Bitte keine Eiertänze
So schnell ändern sich die Zeiten. Noch vor gut einem Jahr gab es in der SPD Stimmen, die von der Aufstellung eines eigenen Kanzlerkandidaten abrieten, weil der gegen Angela Merkel sowieso chancenlos sei. Darauf würde bei den Genossen inzwischen wohl keiner mehr wetten - eine handfeste Flüchtlingskrise und mehrere AfD-Wahlerfolge später ist Merkels Ruf ziemlich angekratzt. Gleichwohl wagt die Kanzlerin einen vierten Anlauf, auch deshalb, weil die Union schlicht kein besseres Zugpferd hat.
Angesichts dieser Gefechtslage müsste in der SPD geradezu Euphorie aufkommen. Doch was macht die Partei? Sie wartet weiter ab. Der Merkel-Herausforderer soll erst Ende Januar feststehen. Damit wecken die Genossen einmal mehr Zweifel an ihrer eigenen Siegeszuversicht. Sollte es wirklich bei diesem Fahrplan bleiben, werden nervige Zeiten ins Land gehen. Jedenfalls für die SPD .
Dabei genügt ein Blick in die jüngere Geschichte, um zu begreifen, dass die Partei sich mit Eiertänzen bei der Kandidatenfindung eher schadet als nützt. Vor der Bundestagswahl 2013 hatte Parteichef Sigmar Gabriel mit den beiden damaligen Ex-Ministern Frank-Walter Steinmeier und Peer Steinbrück eine "Troika" gebildet. Aber die schöne Inszenierung misslang, weil alle Beteiligten zu viel taktierten. Am Ende stolperte Steinbrück regelrecht in die Rolle des Merkel-Herausforderers. Die Weiterungen sind bekannt: Kandidat und Programm wollten einfach nicht zueinander passen, und am Wahlabend landete die SPD wie schon 2009 tief im 20-Prozent-Keller.

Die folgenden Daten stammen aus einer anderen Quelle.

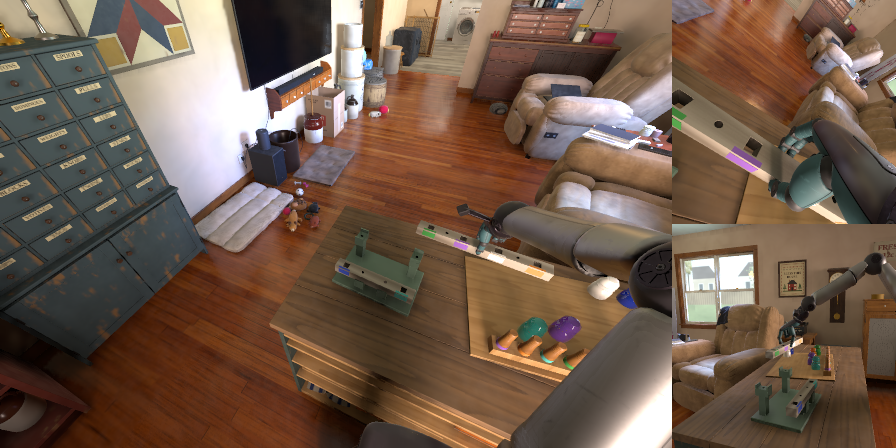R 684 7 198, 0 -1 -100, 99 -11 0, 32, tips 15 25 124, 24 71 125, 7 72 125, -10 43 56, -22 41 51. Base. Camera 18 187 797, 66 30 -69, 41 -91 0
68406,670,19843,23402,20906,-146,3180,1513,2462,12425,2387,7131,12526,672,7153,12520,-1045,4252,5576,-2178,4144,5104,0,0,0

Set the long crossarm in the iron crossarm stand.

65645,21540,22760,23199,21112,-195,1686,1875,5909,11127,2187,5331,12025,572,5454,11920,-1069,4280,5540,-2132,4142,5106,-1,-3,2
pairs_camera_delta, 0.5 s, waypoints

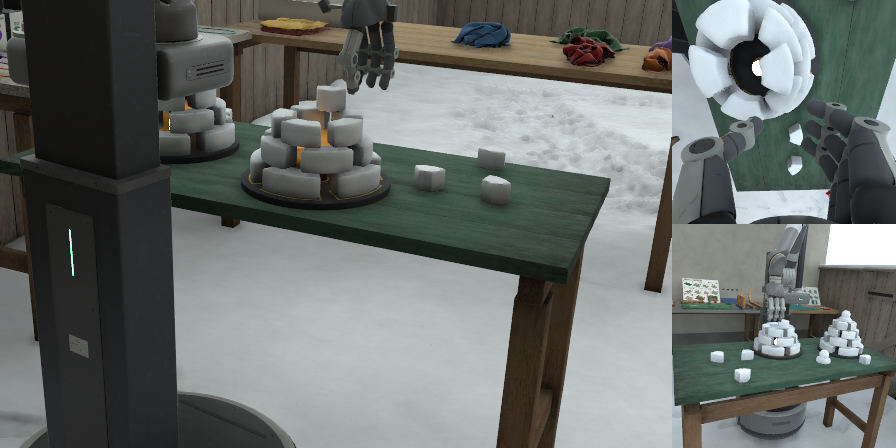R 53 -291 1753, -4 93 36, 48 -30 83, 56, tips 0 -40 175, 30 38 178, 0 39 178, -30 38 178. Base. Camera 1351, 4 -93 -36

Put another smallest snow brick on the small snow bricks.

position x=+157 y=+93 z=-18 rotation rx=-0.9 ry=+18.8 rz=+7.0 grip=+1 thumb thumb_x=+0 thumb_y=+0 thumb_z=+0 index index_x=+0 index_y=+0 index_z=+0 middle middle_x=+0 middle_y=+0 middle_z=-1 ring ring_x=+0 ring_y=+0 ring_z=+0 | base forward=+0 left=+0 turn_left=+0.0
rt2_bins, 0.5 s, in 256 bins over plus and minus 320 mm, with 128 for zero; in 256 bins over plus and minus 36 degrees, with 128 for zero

Nun muss sich Geschichte nicht wiederholen. Die Art und Weise der Kandidatenfindung werden die Bürger aber sehr wohl registrieren - und bei ihrer Wahlentscheidung nicht gänzlich vergessen haben. Gabriel selbst hatte kürzlich die Richtung vorgegeben, als er sagte: Solange in der Union nicht Klarheit herrsche, ob Merkel noch einmal antrete, sei die SPD "unter gar keinem Druck". Nun hat Merkel sich erklärt, also steht die SPD unter Druck. Nichts anderes bedeutet Gabriels Ansage im Umkehrschluss. Und es gibt ja auch keinen vernünftigen Grund, den Namen des Herausforderers erst in zwei Monaten mitzuteilen. Zumal sich an der politischen Großwetterlage bis Ende Januar wohl nicht viel ändern wird. Eher dürfte sich das Publikum abgestoßen fühlen von den politischen Aufgeregtheiten, die nun kommen werden. Denn in Intrigen und Durchstechereien waren die Genossen schon immer groß.
Sigmar Gabriel und Martin Schulz sollten die Sache schleunigst besprechen und die K-Frage abräumen. Es gibt nämlich Wichtigeres. Nach der erklärten Bereitschaft Angela Merkels für eine vierte Amtszeit wollen die Leute wissen, woran sie mit der SPD sind. Und dann kann man endlich über Inhalte reden.